SciPhi-AI / R2R

The all-in-one solution for RAG. Build, scale, and deploy state of the art Retrieval-Augmented Generation applications
https://r2r-docs.sciphi.ai/
MIT License
3.37k stars 252 forks source link

[Questions] Is it possible to use HuggingFace? 100k PDFs?! #87

Closed MatteoRiva95 closed 6 months ago

MatteoRiva95 commented 7 months ago

Hello everyone,

I have just a few questions:

Is it possible to use R2R with HuggingFace? Moreover, does R2R work with almost 100k pdfs? Because I tested RAG with several tutorials and it took 10 minutes to reply to one question :(

Thank you so much in advance!

emrgnt-cmplxty commented 7 months ago

HuggingFace inference or HuggingFace datasets? For the latter, there is an old and now deleted demo here.

As for the slow reply, can you share your logs / environment? Happy to help you debug, we typically see response times in <5-10s.

MatteoRiva95 commented 7 months ago

Hello @emrgnt-cmplxty!

First of all, thank you so much for your fast reply. I really appreciate! Secondly, yes sorry, I should give more details.

I am currently working on an AI project where the idea is to give to a large language model thousands of english PDFs (around 100k, all about the same topic) and then to be able to chat with it.

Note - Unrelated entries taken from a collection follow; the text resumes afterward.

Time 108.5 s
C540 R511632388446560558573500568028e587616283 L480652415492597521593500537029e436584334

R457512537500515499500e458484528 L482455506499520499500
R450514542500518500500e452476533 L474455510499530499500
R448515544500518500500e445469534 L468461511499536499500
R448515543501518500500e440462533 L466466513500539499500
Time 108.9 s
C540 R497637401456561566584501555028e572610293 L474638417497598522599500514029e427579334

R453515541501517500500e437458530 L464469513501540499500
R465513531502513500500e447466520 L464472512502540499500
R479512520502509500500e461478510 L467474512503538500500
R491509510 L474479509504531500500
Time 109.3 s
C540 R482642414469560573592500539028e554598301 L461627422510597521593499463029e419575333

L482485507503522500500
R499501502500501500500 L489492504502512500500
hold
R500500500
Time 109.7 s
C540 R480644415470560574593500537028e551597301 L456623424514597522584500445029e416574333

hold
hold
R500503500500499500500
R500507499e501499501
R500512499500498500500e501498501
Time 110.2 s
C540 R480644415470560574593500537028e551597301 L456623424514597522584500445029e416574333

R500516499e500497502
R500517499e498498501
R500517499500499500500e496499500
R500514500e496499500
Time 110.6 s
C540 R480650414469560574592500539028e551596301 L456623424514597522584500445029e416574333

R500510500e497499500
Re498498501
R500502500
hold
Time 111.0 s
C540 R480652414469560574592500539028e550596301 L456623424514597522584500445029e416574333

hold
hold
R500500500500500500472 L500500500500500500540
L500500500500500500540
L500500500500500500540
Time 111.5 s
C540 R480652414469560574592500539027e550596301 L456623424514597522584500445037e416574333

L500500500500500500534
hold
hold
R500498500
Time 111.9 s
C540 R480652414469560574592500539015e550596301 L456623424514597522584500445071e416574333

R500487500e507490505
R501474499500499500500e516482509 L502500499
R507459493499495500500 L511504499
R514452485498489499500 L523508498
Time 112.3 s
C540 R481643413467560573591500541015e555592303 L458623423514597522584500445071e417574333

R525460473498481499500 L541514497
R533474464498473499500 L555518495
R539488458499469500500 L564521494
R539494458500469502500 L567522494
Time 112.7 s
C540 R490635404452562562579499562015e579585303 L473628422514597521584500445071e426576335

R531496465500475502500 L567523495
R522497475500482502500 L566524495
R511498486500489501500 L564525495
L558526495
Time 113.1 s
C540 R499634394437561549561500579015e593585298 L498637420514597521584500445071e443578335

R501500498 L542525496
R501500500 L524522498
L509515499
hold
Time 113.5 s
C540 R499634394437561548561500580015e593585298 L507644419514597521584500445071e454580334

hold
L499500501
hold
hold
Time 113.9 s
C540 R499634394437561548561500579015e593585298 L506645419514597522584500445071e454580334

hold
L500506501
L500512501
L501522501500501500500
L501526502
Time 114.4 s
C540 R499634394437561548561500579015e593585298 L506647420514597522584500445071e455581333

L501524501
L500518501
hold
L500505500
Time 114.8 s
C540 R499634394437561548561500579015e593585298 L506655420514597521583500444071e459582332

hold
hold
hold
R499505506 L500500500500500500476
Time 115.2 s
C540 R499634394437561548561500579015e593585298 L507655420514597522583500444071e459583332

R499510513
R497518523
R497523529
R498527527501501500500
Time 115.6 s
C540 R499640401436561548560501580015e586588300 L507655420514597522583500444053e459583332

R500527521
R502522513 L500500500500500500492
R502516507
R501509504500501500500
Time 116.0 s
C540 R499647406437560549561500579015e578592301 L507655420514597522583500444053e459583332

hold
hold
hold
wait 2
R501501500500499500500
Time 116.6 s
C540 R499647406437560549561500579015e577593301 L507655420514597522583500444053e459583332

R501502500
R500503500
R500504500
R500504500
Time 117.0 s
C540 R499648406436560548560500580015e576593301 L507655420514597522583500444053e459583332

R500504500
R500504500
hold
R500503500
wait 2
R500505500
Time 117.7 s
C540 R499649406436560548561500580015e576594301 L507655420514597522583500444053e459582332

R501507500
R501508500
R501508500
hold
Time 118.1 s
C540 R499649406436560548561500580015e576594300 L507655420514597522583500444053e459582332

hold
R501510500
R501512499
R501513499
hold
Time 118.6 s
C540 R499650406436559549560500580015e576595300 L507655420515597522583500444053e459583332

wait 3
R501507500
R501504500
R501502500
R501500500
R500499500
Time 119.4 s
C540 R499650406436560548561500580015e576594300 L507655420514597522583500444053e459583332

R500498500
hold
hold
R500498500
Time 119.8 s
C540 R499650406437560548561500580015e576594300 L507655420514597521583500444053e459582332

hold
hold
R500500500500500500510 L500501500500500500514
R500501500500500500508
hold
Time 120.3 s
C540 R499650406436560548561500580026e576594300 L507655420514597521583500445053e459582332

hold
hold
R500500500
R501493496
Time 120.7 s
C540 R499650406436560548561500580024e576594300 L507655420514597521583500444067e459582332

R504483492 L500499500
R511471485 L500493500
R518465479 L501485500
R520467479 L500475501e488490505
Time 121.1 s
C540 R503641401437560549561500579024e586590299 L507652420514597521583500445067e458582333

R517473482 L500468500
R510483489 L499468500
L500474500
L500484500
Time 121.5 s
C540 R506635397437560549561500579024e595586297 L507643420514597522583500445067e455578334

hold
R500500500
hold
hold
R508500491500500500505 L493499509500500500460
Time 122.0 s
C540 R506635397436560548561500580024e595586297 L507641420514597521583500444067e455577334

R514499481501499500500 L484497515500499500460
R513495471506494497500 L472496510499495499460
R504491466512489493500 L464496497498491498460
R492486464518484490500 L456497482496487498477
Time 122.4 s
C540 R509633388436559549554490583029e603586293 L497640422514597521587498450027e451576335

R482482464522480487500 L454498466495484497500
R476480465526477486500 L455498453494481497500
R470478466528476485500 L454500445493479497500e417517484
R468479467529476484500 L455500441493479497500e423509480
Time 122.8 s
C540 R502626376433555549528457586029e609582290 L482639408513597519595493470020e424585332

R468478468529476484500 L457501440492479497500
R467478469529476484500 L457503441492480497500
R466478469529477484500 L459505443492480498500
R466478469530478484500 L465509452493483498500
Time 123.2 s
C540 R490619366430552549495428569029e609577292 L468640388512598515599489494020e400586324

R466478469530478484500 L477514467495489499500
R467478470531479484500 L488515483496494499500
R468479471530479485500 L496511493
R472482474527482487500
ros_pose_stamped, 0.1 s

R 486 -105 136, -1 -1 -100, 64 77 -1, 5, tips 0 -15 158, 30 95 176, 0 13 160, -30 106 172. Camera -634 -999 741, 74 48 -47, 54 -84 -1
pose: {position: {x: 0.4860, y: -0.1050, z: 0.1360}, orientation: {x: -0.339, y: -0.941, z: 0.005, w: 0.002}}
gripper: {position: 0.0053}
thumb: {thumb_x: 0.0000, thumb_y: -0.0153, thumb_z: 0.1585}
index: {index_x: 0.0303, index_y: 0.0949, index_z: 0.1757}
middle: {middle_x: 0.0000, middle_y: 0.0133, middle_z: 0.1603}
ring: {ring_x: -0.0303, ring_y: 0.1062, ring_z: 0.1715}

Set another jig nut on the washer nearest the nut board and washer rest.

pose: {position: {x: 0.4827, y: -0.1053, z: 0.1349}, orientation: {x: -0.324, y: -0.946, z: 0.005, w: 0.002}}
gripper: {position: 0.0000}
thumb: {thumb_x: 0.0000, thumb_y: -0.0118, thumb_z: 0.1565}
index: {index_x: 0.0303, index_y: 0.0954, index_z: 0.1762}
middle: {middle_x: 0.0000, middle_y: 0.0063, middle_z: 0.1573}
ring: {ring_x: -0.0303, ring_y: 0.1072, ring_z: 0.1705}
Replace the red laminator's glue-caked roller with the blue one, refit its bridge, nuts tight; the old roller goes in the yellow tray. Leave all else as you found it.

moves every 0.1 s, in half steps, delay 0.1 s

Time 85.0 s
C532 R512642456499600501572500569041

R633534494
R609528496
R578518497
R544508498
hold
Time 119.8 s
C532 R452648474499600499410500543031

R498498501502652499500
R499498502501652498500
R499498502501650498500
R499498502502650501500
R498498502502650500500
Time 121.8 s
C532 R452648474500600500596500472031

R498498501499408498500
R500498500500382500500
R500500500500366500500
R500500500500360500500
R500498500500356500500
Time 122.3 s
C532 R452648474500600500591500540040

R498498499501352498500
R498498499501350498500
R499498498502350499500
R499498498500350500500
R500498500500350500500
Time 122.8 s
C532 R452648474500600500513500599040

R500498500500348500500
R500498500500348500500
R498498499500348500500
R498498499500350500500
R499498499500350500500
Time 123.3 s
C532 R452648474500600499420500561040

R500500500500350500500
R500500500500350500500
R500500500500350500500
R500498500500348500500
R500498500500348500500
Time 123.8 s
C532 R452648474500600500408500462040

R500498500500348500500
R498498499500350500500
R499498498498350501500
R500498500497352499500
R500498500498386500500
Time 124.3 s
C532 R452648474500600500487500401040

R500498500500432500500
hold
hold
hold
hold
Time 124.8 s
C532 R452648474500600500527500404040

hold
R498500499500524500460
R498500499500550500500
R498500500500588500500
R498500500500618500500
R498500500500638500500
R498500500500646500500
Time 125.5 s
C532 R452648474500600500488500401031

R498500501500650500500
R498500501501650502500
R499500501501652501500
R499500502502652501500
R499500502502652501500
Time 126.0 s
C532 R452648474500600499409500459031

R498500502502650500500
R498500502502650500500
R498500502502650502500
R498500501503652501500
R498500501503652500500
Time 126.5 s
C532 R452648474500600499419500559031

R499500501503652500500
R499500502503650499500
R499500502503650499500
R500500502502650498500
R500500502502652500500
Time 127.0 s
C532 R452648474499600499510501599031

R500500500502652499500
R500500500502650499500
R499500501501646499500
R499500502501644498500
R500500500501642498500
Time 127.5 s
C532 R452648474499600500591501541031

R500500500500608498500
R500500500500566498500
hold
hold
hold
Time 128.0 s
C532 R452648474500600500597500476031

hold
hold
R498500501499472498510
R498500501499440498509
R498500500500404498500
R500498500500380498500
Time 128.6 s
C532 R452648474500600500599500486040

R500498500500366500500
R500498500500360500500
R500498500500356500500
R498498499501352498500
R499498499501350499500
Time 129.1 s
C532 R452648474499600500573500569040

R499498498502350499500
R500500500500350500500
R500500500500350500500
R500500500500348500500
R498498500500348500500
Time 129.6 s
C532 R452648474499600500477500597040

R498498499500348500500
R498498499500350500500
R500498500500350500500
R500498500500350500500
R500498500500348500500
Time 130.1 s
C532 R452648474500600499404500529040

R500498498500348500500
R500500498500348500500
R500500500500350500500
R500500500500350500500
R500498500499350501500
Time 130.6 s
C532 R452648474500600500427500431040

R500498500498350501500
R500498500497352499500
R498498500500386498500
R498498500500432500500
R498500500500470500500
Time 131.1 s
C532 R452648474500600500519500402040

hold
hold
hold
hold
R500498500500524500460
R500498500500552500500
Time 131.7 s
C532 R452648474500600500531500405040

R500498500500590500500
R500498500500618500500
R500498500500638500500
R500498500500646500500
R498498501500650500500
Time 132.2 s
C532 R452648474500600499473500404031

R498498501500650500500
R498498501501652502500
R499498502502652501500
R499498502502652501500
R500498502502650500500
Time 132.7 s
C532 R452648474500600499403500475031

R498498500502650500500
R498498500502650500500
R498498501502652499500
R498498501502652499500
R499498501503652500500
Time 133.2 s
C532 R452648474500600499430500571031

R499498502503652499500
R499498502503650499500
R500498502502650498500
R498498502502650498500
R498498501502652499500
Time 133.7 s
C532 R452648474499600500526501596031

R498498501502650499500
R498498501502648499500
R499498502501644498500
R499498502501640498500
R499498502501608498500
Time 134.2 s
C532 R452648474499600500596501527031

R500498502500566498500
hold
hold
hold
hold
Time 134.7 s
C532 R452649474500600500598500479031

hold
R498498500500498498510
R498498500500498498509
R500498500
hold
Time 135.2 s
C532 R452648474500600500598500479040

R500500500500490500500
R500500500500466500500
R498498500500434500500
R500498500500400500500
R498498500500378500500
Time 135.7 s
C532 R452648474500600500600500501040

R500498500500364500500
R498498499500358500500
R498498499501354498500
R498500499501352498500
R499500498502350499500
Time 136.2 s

I followed several tutorials about RAG (e.g: https://levelup.gitconnected.com/building-a-private-ai-chatbot-2c071f6715ad https://www.diariodiunanalista.it/posts/chatbot-python-langchain-rag/). They both use HuggingFace where to download the LLM. Unfortunately, when I asked something to the model (Zephyr-7b), it took almost 10 minutes to reply to one question :( Moreover, sometimes it gave a sort of "hallucination" (for example, the title of the PDF is correct, but it gives erroneous years or URLs). Too much information for the model (for testing, I am just using 500 PDFs for now)? Chunk size is not good (I am using chunk_size=1000, chunk_overlap=0)?

I also tried to add prompt template, without any luck at all.

Finally, I discovered that RAG for deployment is too difficult and expensive. I searched for a solution and I found R2R, hoping it could help me!

I am using Python 3.10 and a cluster with 1 gpu 32 gb RAM and cpu 200 gb RAM available.

Let me know if you need more info. Thank you so much for your help and time! :)

emrgnt-cmplxty commented 7 months ago

Hey Matteo,

Thanks for sharing more details! What kind of GPU are you running with? The slow response time sounds like it could be coming from your model being ran on CPU.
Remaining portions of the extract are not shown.